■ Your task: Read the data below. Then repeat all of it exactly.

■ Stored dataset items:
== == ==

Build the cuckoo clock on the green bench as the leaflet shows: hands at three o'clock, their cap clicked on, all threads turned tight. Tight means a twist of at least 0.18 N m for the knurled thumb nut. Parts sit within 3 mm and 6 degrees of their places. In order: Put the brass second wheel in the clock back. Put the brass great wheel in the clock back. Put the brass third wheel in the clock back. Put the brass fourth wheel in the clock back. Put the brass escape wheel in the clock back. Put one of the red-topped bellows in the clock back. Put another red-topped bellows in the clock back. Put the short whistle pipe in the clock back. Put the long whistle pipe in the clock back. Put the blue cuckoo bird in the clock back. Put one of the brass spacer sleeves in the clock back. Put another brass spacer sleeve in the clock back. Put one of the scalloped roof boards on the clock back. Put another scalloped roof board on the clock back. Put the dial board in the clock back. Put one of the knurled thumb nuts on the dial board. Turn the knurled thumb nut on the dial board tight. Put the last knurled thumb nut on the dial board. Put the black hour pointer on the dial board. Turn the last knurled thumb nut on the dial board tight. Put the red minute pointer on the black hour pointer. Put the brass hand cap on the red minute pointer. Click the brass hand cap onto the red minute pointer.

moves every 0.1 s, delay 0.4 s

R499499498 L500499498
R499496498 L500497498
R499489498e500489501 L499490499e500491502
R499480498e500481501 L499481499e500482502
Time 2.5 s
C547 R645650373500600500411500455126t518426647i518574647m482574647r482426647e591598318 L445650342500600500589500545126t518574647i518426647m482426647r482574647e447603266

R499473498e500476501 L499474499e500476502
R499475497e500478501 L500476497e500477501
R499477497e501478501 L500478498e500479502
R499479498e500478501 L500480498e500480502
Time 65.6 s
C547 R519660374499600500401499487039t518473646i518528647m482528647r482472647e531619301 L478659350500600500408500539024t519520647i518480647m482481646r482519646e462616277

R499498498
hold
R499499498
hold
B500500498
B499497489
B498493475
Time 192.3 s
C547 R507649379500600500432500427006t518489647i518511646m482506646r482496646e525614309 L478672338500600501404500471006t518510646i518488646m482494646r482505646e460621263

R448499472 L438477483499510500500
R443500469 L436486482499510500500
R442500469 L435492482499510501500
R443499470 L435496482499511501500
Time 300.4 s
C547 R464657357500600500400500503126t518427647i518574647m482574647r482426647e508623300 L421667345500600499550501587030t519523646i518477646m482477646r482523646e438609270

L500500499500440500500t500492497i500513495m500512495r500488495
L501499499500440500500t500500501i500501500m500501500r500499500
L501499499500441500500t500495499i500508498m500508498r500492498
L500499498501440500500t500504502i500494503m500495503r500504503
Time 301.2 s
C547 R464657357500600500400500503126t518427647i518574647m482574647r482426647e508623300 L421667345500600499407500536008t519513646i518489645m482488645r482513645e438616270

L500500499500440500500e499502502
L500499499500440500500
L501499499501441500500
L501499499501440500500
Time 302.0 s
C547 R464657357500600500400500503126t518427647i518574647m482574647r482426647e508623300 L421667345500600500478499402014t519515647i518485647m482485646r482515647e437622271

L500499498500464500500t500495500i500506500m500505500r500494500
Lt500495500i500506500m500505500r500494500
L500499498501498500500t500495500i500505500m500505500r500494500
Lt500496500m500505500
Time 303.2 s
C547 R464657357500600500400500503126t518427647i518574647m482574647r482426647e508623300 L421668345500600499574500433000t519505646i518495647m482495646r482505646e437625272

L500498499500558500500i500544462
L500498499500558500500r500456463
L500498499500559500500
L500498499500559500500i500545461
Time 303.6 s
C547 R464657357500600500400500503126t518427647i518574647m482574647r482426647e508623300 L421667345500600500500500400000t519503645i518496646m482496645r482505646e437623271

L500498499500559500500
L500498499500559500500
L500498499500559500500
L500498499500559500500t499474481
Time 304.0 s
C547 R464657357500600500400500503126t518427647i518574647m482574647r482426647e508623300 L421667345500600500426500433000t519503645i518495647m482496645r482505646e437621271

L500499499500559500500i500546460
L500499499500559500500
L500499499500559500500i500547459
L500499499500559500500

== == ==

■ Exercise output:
Build the cuckoo clock on the green bench as the leaflet shows: hands at three o'clock, their cap clicked on, all threads turned tight. Tight means a twist of at least 0.18 N m for the knurled thumb nut. Parts sit within 3 mm and 6 degrees of their places. In order: Put the brass second wheel in the clock back. Put the brass great wheel in the clock back. Put the brass third wheel in the clock back. Put the brass fourth wheel in the clock back. Put the brass escape wheel in the clock back. Put one of the red-topped bellows in the clock back. Put another red-topped bellows in the clock back. Put the short whistle pipe in the clock back. Put the long whistle pipe in the clock back. Put the blue cuckoo bird in the clock back. Put one of the brass spacer sleeves in the clock back. Put another brass spacer sleeve in the clock back. Put one of the scalloped roof boards on the clock back. Put another scalloped roof board on the clock back. Put the dial board in the clock back. Put one of the knurled thumb nuts on the dial board. Turn the knurled thumb nut on the dial board tight. Put the last knurled thumb nut on the dial board. Put the black hour pointer on the dial board. Turn the last knurled thumb nut on the dial board tight. Put the red minute pointer on the black hour pointer. Put the brass hand cap on the red minute pointer. Click the brass hand cap onto the red minute pointer.

moves every 0.1 s, delay 0.4 s

R499499498 L500499498
R499496498 L500497498
R499489498e500489501 L499490499e500491502
R499480498e500481501 L499481499e500482502
Time 2.5 s
C547 R645650373500600500411500455126t518426647i518574647m482574647r482426647e591598318 L445650342500600500589500545126t518574647i518426647m482426647r482574647e447603266

R499473498e500476501 L499474499e500476502
R499475497e500478501 L500476497e500477501
R499477497e501478501 L500478498e500479502
R499479498e500478501 L500480498e500480502
Time 65.6 s
C547 R519660374499600500401499487039t518473646i518528647m482528647r482472647e531619301 L478659350500600500408500539024t519520647i518480647m482481646r482519646e462616277

R499498498
hold
R499499498
hold
B500500498
B499497489
B498493475
Time 192.3 s
C547 R507649379500600500432500427006t518489647i518511646m482506646r482496646e525614309 L478672338500600501404500471006t518510646i518488646m482494646r482505646e460621263

R448499472 L438477483499510500500
R443500469 L436486482499510500500
R442500469 L435492482499510501500
R443499470 L435496482499511501500
Time 300.4 s
C547 R464657357500600500400500503126t518427647i518574647m482574647r482426647e508623300 L421667345500600499550501587030t519523646i518477646m482477646r482523646e438609270

L500500499500440500500t500492497i500513495m500512495r500488495
L501499499500440500500t500500501i500501500m500501500r500499500
L501499499500441500500t500495499i500508498m500508498r500492498
L500499498501440500500t500504502i500494503m500495503r500504503
Time 301.2 s
C547 R464657357500600500400500503126t518427647i518574647m482574647r482426647e508623300 L421667345500600499407500536008t519513646i518489645m482488645r482513645e438616270

L500500499500440500500e499502502
L500499499500440500500
L501499499501441500500
L501499499501440500500
Time 302.0 s
C547 R464657357500600500400500503126t518427647i518574647m482574647r482426647e508623300 L421667345500600500478499402014t519515647i518485647m482485646r482515647e437622271

L500499498500464500500t500495500i500506500m500505500r500494500
Lt500495500i500506500m500505500r500494500
L500499498501498500500t500495500i500505500m500505500r500494500
Lt500496500m500505500
Time 303.2 s
C547 R464657357500600500400500503126t518427647i518574647m482574647r482426647e508623300 L421668345500600499574500433000t519505646i518495647m482495646r482505646e437625272

L500498499500558500500i500544462
L500498499500558500500r500456463
L500498499500559500500
L500498499500559500500i500545461
Time 303.6 s
C547 R464657357500600500400500503126t518427647i518574647m482574647r482426647e508623300 L421667345500600500500500400000t519503645i518496646m482496645r482505646e437623271

L500498499500559500500
L500498499500559500500
L500498499500559500500
L500498499500559500500t499474481
Time 304.0 s
C547 R464657357500600500400500503126t518427647i518574647m482574647r482426647e508623300 L421667345500600500426500433000t519503645i518495647m482496645r482505646e437621271

L500499499500559500500i500546460
L500499499500559500500
L500499499500559500500i500547459
L500499499500559500500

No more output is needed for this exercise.